In this strange new world, Elder Allen finds a harsh sort of refuge in the sharp-eyed senior, Elder Dalton (played by Dutcher). He is Obi Wan to Allen's Luke, Mr. Miyagi to Allen's Karate Kid. Dalton is one of God's great salespeople, but he can't do everything for his protégé. When Allen bottoms out in a sleepless night of spiritual angst, triggered by a fellow elder's defection, he must find his way alone.
Predictably, the morning after finds Allen a new man. He mysteriously develops his own sense of what to say and when. And he participates in a medical miracle that is audacious in its immediacy. This is the stuff of missionary legends, as are dramatic turnarounds by a hooker and a Latino Catholic father. It's a whole body of oral folklore that Mormons relish in the retelling.
What the film does for non-Mormons is something else entirely. Diehard atheists and easily irritated individuals may want to stay away or take a sedative: you can pack a lot of prayer into 100 minutes. Still, many viewers will be fascinated by an inside look at the lives of these handsome young men, who are among the most easily identifiable in the religious landscape but are as misunderstood as nuns. They look so self-assured on those bikes, but inside, we learn, many are seething pits of self-doubt.

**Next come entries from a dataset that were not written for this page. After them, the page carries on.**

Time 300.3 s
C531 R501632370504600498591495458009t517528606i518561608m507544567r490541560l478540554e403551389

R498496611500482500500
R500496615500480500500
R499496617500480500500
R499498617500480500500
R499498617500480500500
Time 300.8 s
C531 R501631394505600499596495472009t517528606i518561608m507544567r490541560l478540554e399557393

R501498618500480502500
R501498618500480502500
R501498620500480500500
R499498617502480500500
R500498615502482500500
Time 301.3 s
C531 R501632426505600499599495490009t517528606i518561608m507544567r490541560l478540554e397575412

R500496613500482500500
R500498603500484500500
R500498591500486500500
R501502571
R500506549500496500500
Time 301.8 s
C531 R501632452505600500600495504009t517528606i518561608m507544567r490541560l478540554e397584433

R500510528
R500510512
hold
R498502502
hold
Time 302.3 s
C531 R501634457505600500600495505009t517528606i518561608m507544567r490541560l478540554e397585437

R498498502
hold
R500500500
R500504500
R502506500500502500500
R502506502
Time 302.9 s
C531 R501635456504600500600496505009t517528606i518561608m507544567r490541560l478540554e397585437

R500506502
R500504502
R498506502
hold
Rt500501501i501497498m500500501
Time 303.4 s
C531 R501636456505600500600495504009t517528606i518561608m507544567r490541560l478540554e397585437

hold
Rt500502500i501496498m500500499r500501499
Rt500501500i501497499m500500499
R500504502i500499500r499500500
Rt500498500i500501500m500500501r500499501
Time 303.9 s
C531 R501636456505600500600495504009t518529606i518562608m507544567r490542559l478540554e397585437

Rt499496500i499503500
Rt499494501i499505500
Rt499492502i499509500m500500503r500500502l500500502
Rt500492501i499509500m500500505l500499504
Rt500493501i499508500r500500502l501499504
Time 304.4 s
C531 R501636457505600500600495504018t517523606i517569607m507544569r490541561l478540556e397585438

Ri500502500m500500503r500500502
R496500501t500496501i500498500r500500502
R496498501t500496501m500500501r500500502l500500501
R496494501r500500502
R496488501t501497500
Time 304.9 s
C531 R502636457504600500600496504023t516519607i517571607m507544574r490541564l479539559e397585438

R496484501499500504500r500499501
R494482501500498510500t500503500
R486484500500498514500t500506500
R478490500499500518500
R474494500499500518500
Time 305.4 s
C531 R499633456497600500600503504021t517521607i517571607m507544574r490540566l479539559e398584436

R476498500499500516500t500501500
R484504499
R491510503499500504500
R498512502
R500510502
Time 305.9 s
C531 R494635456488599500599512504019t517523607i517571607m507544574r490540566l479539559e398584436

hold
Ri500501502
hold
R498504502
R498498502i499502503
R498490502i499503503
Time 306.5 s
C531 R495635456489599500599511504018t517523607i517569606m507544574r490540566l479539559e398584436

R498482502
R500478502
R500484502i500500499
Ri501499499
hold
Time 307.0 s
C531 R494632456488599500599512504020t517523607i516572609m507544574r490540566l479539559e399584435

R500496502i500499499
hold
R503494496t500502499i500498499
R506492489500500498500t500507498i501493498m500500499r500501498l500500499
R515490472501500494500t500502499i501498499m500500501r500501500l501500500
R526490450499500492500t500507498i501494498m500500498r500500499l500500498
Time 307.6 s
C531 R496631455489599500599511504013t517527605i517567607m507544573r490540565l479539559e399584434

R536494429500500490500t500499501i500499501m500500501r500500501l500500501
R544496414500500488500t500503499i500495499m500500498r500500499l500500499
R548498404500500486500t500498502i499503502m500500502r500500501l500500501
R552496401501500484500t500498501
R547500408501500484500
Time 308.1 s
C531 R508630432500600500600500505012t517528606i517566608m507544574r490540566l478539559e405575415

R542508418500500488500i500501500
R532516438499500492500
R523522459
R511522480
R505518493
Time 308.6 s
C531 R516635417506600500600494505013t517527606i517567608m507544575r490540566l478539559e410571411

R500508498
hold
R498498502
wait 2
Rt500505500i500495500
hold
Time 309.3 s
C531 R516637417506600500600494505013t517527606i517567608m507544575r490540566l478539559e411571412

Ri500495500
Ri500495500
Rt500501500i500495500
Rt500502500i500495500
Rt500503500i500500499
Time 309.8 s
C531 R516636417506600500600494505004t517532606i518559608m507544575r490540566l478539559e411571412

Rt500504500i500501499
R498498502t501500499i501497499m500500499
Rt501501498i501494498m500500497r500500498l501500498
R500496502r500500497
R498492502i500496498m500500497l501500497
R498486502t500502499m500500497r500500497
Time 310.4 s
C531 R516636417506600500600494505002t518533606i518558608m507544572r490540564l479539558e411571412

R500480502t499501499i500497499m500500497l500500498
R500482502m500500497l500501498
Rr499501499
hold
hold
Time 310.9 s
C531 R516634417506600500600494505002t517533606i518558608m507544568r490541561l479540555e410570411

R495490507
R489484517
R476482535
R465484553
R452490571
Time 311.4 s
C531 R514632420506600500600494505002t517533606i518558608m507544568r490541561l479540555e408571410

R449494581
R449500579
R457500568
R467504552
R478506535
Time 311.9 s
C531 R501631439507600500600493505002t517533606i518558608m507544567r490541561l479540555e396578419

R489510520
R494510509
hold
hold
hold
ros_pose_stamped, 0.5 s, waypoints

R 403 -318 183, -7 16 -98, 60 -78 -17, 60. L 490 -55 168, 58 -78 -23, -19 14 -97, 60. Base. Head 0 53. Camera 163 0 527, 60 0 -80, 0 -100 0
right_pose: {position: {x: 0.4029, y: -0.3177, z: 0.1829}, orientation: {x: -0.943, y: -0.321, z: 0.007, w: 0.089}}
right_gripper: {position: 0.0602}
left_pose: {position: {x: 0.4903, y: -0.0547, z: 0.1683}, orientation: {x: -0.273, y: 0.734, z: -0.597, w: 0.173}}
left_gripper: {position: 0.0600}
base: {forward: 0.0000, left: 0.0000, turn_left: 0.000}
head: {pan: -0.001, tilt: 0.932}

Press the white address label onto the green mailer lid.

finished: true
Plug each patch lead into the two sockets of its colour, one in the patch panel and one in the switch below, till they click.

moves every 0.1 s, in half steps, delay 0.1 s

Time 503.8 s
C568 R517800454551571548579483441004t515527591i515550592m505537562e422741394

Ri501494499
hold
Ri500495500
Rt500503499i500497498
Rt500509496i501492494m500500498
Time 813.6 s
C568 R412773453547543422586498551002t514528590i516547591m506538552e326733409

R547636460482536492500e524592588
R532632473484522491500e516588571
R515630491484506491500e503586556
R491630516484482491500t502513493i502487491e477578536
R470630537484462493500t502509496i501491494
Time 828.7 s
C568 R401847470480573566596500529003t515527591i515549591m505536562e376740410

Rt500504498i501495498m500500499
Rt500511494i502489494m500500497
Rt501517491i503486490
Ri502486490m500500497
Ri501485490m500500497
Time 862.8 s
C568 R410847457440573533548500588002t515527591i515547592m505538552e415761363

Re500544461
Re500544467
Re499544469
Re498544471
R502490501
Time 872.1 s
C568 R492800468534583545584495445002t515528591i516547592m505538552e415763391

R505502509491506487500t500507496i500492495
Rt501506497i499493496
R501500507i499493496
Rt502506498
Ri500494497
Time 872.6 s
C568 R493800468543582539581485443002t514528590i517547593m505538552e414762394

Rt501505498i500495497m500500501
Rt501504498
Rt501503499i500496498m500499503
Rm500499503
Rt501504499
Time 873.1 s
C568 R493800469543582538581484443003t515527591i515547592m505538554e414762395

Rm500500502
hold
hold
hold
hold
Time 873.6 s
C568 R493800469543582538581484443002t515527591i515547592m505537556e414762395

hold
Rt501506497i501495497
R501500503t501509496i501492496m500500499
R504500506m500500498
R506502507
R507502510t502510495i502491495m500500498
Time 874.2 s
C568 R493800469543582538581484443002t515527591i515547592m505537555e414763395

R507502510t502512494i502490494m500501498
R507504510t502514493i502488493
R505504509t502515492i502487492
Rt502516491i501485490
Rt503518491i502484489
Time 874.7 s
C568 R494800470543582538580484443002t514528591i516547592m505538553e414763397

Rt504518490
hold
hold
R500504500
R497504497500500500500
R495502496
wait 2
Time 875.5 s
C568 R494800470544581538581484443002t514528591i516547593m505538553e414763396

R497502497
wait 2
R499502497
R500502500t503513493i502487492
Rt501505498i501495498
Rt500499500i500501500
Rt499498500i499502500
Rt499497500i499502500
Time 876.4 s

Missionary life isn't all psychospiritual drama. In some of its missionary-meets-world material, God's Army displays wry humor. One scene shows a bedraggled backyard with screaming kids and a shrill wife in the kitchen. Meanwhile, Elder Allen is telling his prospect about eternal family life (one of the key selling points of the LDS faith). "You mean I could be with my family forever?" asks the weary man. "Thanks, I don't think I'm interested."
Dutcher has experience in non-Mormon cinema, and it shows in the hip yet restrained use of lighting and music (in-house LDS documentaries use a lot of golden fog and swelling orchestral arrangements).
But it's not just a matter of mastering the conventions of contemporary cinematography: Dutcher must receive credit for writing a respectable human drama, complete with ambivalent heroes and wrenching dilemmas. As the first filmmaker to present Mormons to the world, and to themselves, he has more than done his duty.